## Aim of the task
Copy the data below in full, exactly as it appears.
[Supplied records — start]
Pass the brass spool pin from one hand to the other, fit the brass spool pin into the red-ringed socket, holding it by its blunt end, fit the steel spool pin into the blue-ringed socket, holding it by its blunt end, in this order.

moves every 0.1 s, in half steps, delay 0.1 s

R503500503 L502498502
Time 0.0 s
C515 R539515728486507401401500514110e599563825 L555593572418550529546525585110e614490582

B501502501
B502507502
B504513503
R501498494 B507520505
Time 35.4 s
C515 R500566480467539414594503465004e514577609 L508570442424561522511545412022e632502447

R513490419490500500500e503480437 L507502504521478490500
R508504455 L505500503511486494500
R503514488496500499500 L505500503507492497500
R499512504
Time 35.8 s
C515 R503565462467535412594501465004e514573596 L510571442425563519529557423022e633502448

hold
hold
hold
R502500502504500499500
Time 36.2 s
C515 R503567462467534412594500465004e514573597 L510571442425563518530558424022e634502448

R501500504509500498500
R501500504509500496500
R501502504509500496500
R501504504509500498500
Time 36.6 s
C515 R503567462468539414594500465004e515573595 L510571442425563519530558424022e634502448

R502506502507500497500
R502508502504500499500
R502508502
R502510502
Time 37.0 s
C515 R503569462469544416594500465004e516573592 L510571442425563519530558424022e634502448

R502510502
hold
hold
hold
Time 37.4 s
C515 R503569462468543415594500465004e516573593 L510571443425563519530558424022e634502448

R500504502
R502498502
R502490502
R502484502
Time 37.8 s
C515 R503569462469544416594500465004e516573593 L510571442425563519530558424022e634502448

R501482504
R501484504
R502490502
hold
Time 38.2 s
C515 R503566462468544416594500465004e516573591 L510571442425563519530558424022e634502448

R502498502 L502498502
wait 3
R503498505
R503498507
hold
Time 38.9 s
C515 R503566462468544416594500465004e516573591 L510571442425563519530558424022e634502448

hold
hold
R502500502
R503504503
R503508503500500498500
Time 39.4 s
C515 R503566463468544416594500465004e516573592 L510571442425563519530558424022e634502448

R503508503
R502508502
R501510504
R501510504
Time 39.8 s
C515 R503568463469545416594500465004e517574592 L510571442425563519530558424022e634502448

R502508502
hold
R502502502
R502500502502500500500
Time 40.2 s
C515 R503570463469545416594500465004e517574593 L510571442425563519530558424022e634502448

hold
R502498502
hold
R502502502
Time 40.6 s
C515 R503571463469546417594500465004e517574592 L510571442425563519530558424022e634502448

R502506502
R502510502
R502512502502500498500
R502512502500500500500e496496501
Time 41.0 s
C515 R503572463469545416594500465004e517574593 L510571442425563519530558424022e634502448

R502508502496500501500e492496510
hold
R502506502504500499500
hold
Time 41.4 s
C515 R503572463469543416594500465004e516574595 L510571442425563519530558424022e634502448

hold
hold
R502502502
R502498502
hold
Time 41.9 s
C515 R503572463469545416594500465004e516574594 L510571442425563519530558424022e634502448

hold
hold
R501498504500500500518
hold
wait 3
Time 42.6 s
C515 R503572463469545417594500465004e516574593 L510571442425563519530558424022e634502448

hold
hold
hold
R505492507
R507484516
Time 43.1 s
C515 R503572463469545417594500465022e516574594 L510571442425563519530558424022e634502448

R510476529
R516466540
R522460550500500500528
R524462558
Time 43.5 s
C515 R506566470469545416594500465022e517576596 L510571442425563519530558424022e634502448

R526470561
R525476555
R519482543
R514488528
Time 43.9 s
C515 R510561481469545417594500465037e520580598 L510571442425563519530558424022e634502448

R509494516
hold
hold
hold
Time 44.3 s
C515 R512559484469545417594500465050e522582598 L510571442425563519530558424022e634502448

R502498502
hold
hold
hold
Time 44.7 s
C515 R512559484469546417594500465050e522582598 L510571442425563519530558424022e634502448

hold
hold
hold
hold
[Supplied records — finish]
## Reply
Pass the brass spool pin from one hand to the other, fit the brass spool pin into the red-ringed socket, holding it by its blunt end, fit the steel spool pin into the blue-ringed socket, holding it by its blunt end, in this order.

moves every 0.1 s, in half steps, delay 0.1 s

R503500503 L502498502
Time 0.0 s
C515 R539515728486507401401500514110e599563825 L555593572418550529546525585110e614490582

B501502501
B502507502
B504513503
R501498494 B507520505
Time 35.4 s
C515 R500566480467539414594503465004e514577609 L508570442424561522511545412022e632502447

R513490419490500500500e503480437 L507502504521478490500
R508504455 L505500503511486494500
R503514488496500499500 L505500503507492497500
R499512504
Time 35.8 s
C515 R503565462467535412594501465004e514573596 L510571442425563519529557423022e633502448

hold
hold
hold
R502500502504500499500
Time 36.2 s
C515 R503567462467534412594500465004e514573597 L510571442425563518530558424022e634502448

R501500504509500498500
R501500504509500496500
R501502504509500496500
R501504504509500498500
Time 36.6 s
C515 R503567462468539414594500465004e515573595 L510571442425563519530558424022e634502448

R502506502507500497500
R502508502504500499500
R502508502
R502510502
Time 37.0 s
C515 R503569462469544416594500465004e516573592 L510571442425563519530558424022e634502448

R502510502
hold
hold
hold
Time 37.4 s
C515 R503569462468543415594500465004e516573593 L510571443425563519530558424022e634502448

R500504502
R502498502
R502490502
R502484502
Time 37.8 s
C515 R503569462469544416594500465004e516573593 L510571442425563519530558424022e634502448

R501482504
R501484504
R502490502
hold
Time 38.2 s
C515 R503566462468544416594500465004e516573591 L510571442425563519530558424022e634502448

R502498502 L502498502
wait 3
R503498505
R503498507
hold
Time 38.9 s
C515 R503566462468544416594500465004e516573591 L510571442425563519530558424022e634502448

hold
hold
R502500502
R503504503
R503508503500500498500
Time 39.4 s
C515 R503566463468544416594500465004e516573592 L510571442425563519530558424022e634502448

R503508503
R502508502
R501510504
R501510504
Time 39.8 s
C515 R503568463469545416594500465004e517574592 L510571442425563519530558424022e634502448

R502508502
hold
R502502502
R502500502502500500500
Time 40.2 s
C515 R503570463469545416594500465004e517574593 L510571442425563519530558424022e634502448

hold
R502498502
hold
R502502502
Time 40.6 s
C515 R503571463469546417594500465004e517574592 L510571442425563519530558424022e634502448

R502506502
R502510502
R502512502502500498500
R502512502500500500500e496496501
Time 41.0 s
C515 R503572463469545416594500465004e517574593 L510571442425563519530558424022e634502448

R502508502496500501500e492496510
hold
R502506502504500499500
hold
Time 41.4 s
C515 R503572463469543416594500465004e516574595 L510571442425563519530558424022e634502448

hold
hold
R502502502
R502498502
hold
Time 41.9 s
C515 R503572463469545416594500465004e516574594 L510571442425563519530558424022e634502448

hold
hold
R501498504500500500518
hold
wait 3
Time 42.6 s
C515 R503572463469545417594500465004e516574593 L510571442425563519530558424022e634502448

hold
hold
hold
R505492507
R507484516
Time 43.1 s
C515 R503572463469545417594500465022e516574594 L510571442425563519530558424022e634502448

R510476529
R516466540
R522460550500500500528
R524462558
Time 43.5 s
C515 R506566470469545416594500465022e517576596 L510571442425563519530558424022e634502448

R526470561
R525476555
R519482543
R514488528
Time 43.9 s
C515 R510561481469545417594500465037e520580598 L510571442425563519530558424022e634502448

R509494516
hold
hold
hold
Time 44.3 s
C515 R512559484469545417594500465050e522582598 L510571442425563519530558424022e634502448

R502498502
hold
hold
hold
Time 44.7 s
C515 R512559484469546417594500465050e522582598 L510571442425563519530558424022e634502448

hold
hold
hold
hold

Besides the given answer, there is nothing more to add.